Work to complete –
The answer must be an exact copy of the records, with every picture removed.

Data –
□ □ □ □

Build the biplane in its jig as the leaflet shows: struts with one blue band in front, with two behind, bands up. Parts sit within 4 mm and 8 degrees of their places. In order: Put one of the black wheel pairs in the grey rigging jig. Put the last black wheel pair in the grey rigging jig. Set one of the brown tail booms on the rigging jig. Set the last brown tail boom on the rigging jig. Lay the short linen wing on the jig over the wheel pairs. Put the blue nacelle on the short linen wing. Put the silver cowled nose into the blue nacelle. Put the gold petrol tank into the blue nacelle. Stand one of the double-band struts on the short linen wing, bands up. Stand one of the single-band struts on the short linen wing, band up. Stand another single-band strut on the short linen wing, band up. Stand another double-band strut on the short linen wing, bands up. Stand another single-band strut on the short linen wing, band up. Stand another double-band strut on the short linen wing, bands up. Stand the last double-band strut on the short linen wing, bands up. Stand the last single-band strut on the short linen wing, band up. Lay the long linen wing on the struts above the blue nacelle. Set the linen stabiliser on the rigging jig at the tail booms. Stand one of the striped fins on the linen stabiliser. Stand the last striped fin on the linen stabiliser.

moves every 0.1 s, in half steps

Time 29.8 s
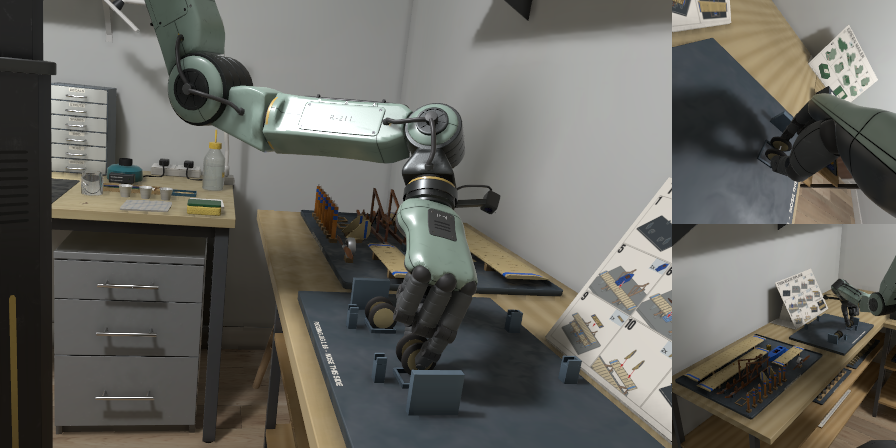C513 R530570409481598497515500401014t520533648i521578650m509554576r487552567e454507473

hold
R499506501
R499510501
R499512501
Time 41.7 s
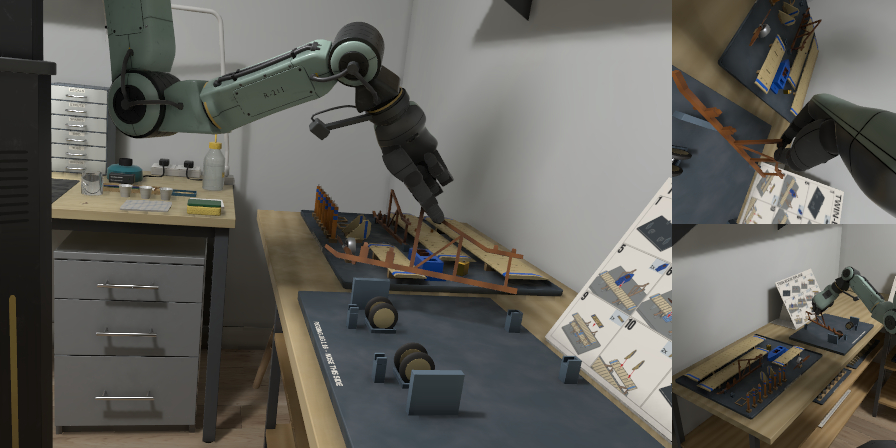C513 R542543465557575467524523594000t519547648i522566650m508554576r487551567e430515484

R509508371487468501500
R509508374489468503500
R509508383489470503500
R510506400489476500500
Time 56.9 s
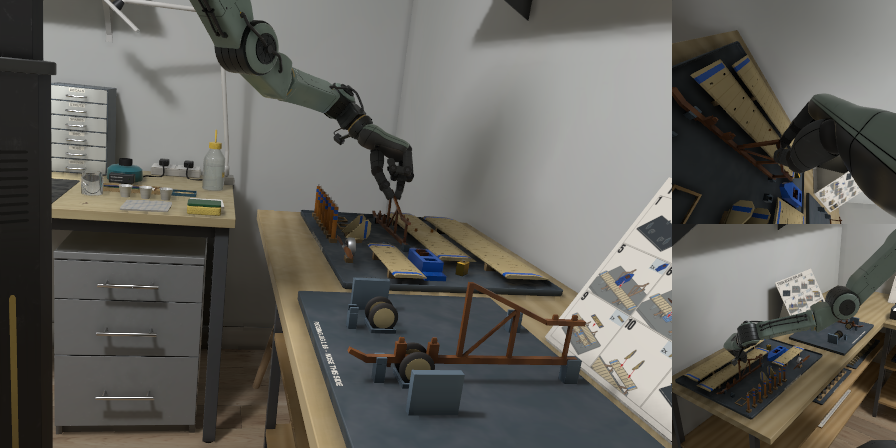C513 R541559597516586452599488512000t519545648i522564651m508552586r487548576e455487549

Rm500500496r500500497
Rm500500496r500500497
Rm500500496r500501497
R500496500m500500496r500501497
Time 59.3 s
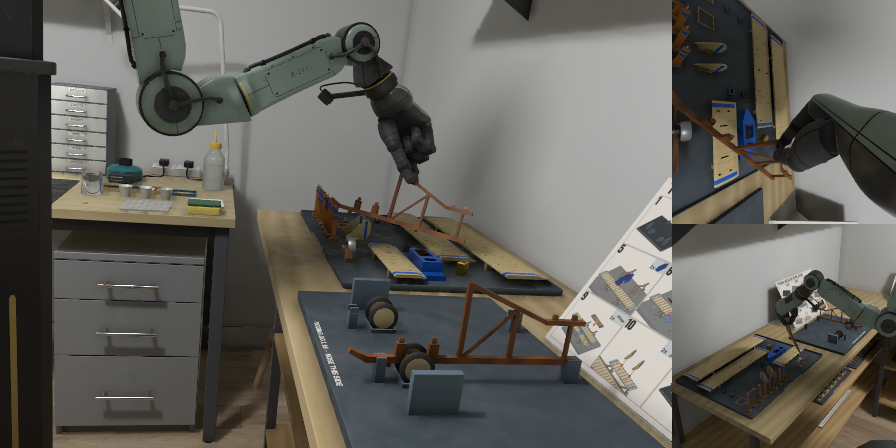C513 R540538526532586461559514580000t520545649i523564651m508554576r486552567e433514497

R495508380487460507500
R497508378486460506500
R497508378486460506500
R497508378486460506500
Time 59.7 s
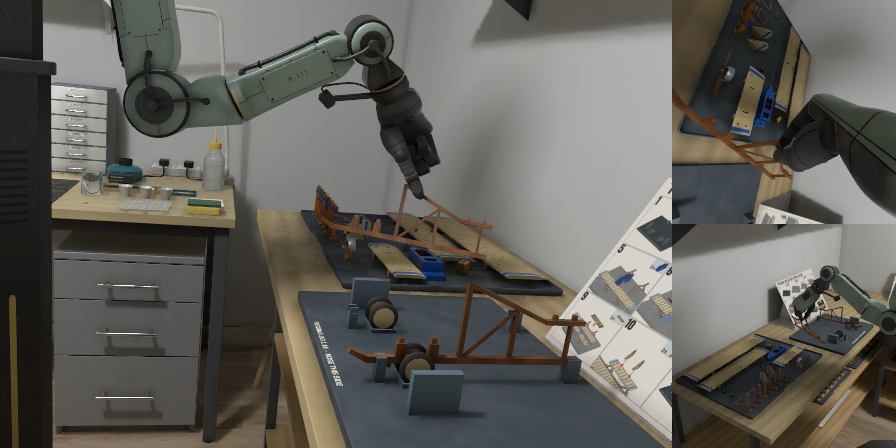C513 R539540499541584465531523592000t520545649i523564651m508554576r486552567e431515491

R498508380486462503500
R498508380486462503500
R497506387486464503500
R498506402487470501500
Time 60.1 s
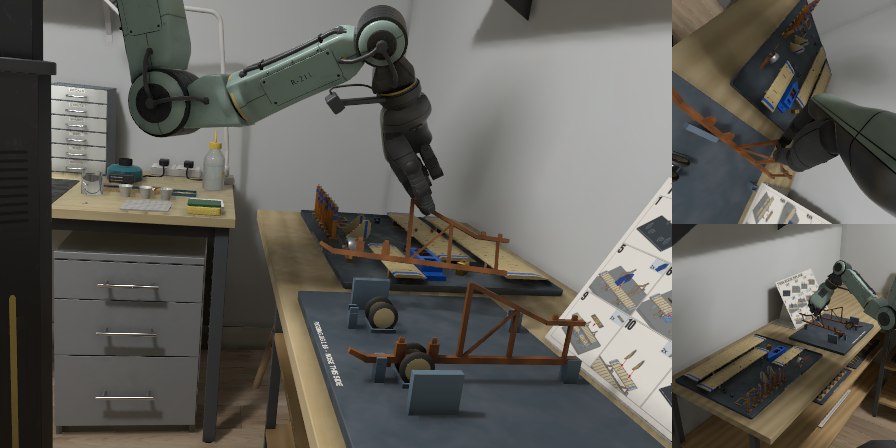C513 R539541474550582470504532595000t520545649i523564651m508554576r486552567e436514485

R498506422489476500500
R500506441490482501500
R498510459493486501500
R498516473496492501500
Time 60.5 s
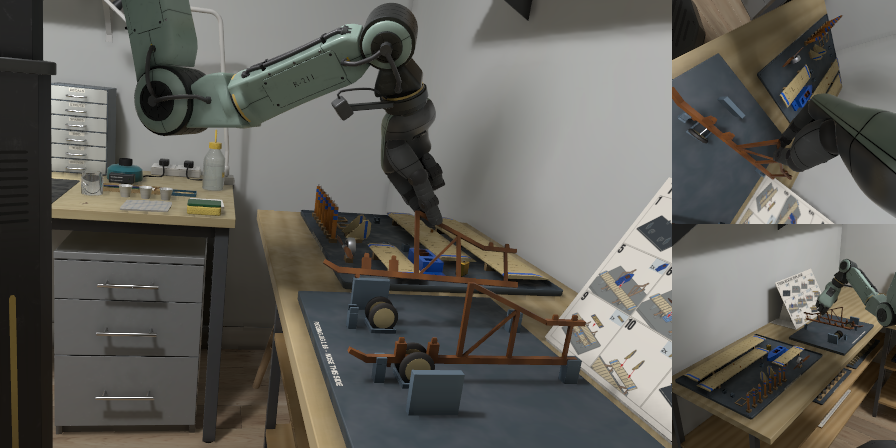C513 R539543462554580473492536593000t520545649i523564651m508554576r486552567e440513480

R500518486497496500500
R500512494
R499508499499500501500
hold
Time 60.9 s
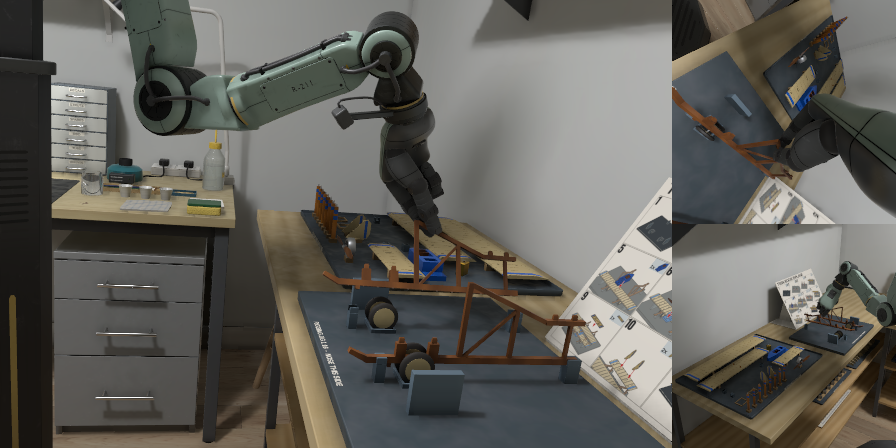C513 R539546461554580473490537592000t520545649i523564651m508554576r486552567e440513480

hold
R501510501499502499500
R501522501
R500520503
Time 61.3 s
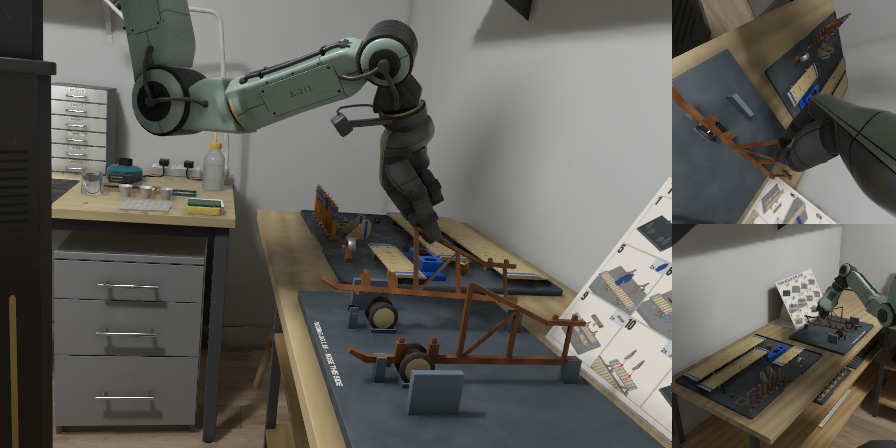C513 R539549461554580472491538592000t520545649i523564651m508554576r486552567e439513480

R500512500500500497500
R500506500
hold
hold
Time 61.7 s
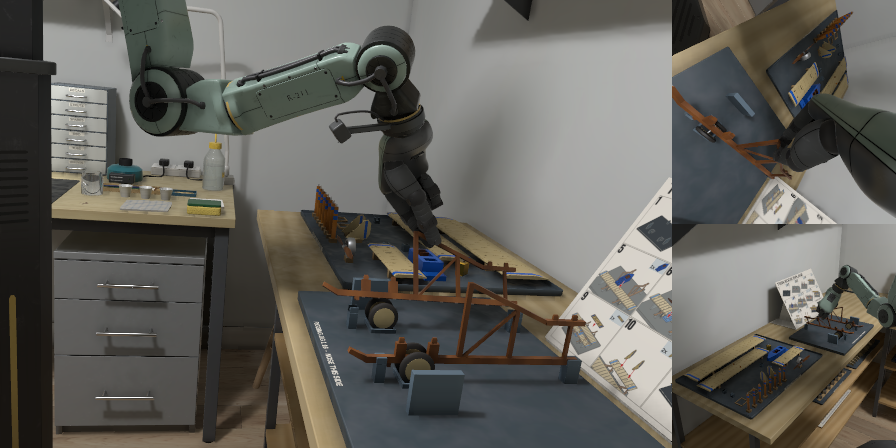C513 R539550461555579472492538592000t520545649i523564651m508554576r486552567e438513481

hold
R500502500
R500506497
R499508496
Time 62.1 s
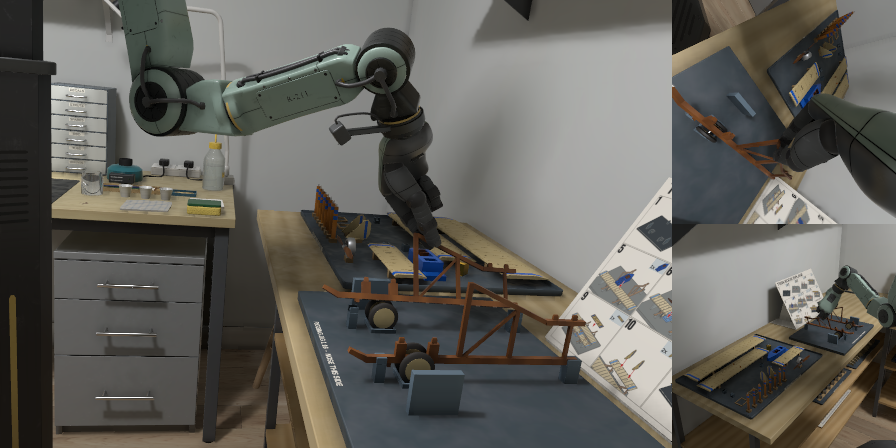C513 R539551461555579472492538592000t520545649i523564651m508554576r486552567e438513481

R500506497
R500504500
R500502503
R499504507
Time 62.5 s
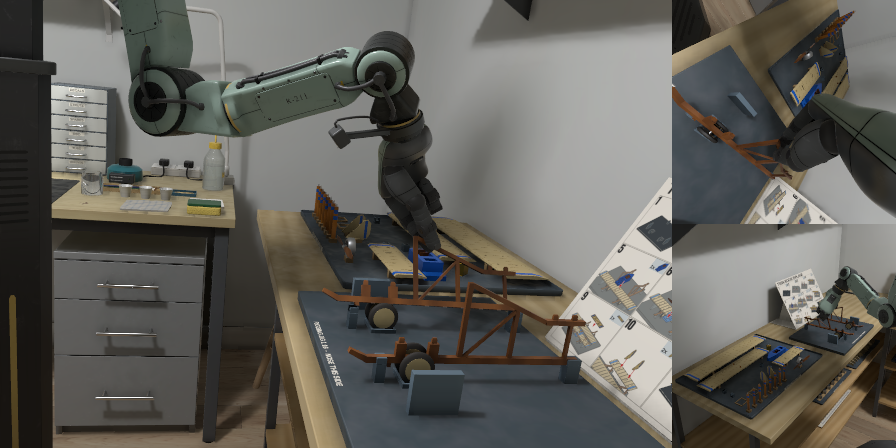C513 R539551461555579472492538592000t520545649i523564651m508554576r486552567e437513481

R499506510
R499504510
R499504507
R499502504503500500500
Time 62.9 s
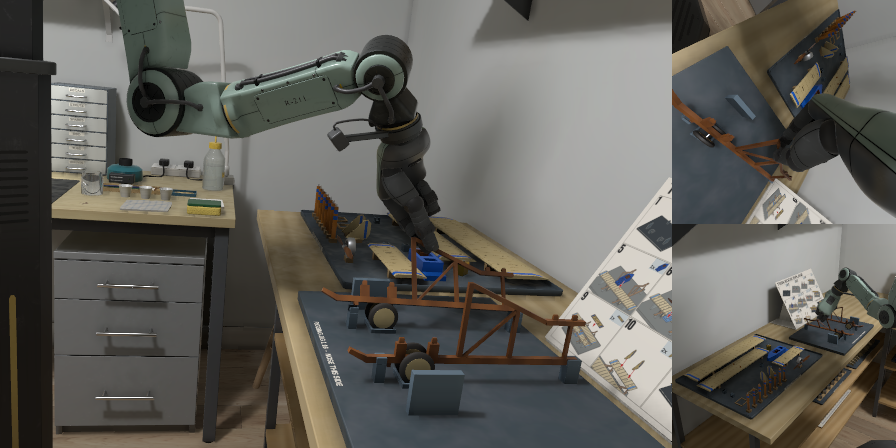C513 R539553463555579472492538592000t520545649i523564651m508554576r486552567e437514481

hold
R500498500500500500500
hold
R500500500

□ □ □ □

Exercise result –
Build the biplane in its jig as the leaflet shows: struts with one blue band in front, with two behind, bands up. Parts sit within 4 mm and 8 degrees of their places. In order: Put one of the black wheel pairs in the grey rigging jig. Put the last black wheel pair in the grey rigging jig. Set one of the brown tail booms on the rigging jig. Set the last brown tail boom on the rigging jig. Lay the short linen wing on the jig over the wheel pairs. Put the blue nacelle on the short linen wing. Put the silver cowled nose into the blue nacelle. Put the gold petrol tank into the blue nacelle. Stand one of the double-band struts on the short linen wing, bands up. Stand one of the single-band struts on the short linen wing, band up. Stand another single-band strut on the short linen wing, band up. Stand another double-band strut on the short linen wing, bands up. Stand another single-band strut on the short linen wing, band up. Stand another double-band strut on the short linen wing, bands up. Stand the last double-band strut on the short linen wing, bands up. Stand the last single-band strut on the short linen wing, band up. Lay the long linen wing on the struts above the blue nacelle. Set the linen stabiliser on the rigging jig at the tail booms. Stand one of the striped fins on the linen stabiliser. Stand the last striped fin on the linen stabiliser.

moves every 0.1 s, in half steps

Time 29.8 s
C513 R530570409481598497515500401014t520533648i521578650m509554576r487552567e454507473

hold
R499506501
R499510501
R499512501
Time 41.7 s
C513 R542543465557575467524523594000t519547648i522566650m508554576r487551567e430515484

R509508371487468501500
R509508374489468503500
R509508383489470503500
R510506400489476500500
Time 56.9 s
C513 R541559597516586452599488512000t519545648i522564651m508552586r487548576e455487549

Rm500500496r500500497
Rm500500496r500500497
Rm500500496r500501497
R500496500m500500496r500501497
Time 59.3 s
C513 R540538526532586461559514580000t520545649i523564651m508554576r486552567e433514497

R495508380487460507500
R497508378486460506500
R497508378486460506500
R497508378486460506500
Time 59.7 s
C513 R539540499541584465531523592000t520545649i523564651m508554576r486552567e431515491

R498508380486462503500
R498508380486462503500
R497506387486464503500
R498506402487470501500
Time 60.1 s
C513 R539541474550582470504532595000t520545649i523564651m508554576r486552567e436514485

R498506422489476500500
R500506441490482501500
R498510459493486501500
R498516473496492501500
Time 60.5 s
C513 R539543462554580473492536593000t520545649i523564651m508554576r486552567e440513480

R500518486497496500500
R500512494
R499508499499500501500
hold
Time 60.9 s
C513 R539546461554580473490537592000t520545649i523564651m508554576r486552567e440513480

hold
R501510501499502499500
R501522501
R500520503
Time 61.3 s
C513 R539549461554580472491538592000t520545649i523564651m508554576r486552567e439513480

R500512500500500497500
R500506500
hold
hold
Time 61.7 s
C513 R539550461555579472492538592000t520545649i523564651m508554576r486552567e438513481

hold
R500502500
R500506497
R499508496
Time 62.1 s
C513 R539551461555579472492538592000t520545649i523564651m508554576r486552567e438513481

R500506497
R500504500
R500502503
R499504507
Time 62.5 s
C513 R539551461555579472492538592000t520545649i523564651m508554576r486552567e437513481

R499506510
R499504510
R499504507
R499502504503500500500
Time 62.9 s
C513 R539553463555579472492538592000t520545649i523564651m508554576r486552567e437514481

hold
R500498500500500500500
hold
R500500500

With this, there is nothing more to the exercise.